This Millet Tabbouleh makes the perfect picnic salad or side to any dish. It’s excellent with some hummus and pita, but can also be served with any veggie-centric dish. It’s traditionally served as a side, but this herb-packed salad can also be transformed into a main when topped with a plant-based protein of your choice.



Ingredients
  • 2/3 cup (140 g) uncooked millet

  • Juice of 1 large lemon juice (3–4 tablespoons)

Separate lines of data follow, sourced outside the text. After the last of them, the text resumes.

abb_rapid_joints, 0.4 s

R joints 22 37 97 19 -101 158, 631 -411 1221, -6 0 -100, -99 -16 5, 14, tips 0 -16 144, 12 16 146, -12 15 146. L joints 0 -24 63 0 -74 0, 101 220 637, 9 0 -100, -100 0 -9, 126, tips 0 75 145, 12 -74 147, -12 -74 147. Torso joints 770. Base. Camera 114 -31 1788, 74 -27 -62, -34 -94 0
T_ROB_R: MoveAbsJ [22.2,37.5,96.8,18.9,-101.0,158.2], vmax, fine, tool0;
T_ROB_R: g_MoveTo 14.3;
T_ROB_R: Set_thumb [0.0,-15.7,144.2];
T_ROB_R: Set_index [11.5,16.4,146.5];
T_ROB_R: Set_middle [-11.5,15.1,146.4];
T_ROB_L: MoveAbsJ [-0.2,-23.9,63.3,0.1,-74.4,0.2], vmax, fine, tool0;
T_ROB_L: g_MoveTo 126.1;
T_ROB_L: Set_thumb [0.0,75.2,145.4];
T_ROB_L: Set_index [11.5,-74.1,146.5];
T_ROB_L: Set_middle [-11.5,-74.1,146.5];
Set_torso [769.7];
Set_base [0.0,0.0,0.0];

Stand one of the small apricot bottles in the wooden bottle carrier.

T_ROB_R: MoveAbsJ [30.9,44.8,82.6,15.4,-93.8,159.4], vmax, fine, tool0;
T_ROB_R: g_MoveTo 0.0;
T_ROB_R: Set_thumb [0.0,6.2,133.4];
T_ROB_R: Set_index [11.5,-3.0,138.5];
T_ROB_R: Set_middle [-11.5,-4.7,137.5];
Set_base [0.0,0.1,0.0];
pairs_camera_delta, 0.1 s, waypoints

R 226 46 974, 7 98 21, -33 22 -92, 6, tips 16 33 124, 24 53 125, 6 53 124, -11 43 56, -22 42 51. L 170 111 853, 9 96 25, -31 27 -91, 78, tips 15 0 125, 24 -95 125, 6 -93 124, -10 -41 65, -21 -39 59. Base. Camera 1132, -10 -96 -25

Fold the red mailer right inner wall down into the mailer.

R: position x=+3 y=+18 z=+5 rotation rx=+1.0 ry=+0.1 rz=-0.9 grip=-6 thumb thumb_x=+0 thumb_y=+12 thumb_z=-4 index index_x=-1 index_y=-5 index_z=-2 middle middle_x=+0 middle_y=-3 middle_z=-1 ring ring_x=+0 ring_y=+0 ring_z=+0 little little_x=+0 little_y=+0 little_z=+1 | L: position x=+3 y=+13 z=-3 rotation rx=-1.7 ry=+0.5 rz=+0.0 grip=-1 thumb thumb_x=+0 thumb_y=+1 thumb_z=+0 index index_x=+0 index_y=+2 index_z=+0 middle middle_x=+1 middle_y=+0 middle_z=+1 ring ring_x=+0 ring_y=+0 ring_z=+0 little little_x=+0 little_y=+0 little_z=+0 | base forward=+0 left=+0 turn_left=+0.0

  • 1/4 cup high-quality extra virgin olive oil

  • 1 clove of garlic, finely minced or crushed

  • 1 cup (163 g) Roma tomato, finely diced

  • 1 cup (124 g) regular or English cucumber; seeds removed and diced

  • 2 bunches parsley, thick stems removed and leaves finely chopped

  • 1/4 cup mint leaves, finely chopped

  • 3–5 green onions, thinly sliced

  • 1 teaspoon celtic sea salt, or more to taste



Method
  1. Cook the Millet: Add the millet, 1 1/3 cups (315 ml) of water, and a pinch of salt to a medium saucepan. Bring to a boil over high heat, then cover and reduce the heat to medium low; simmer for 20 minutes, then remove the lid and fluff with a fork. Transfer to a bowl and let cool.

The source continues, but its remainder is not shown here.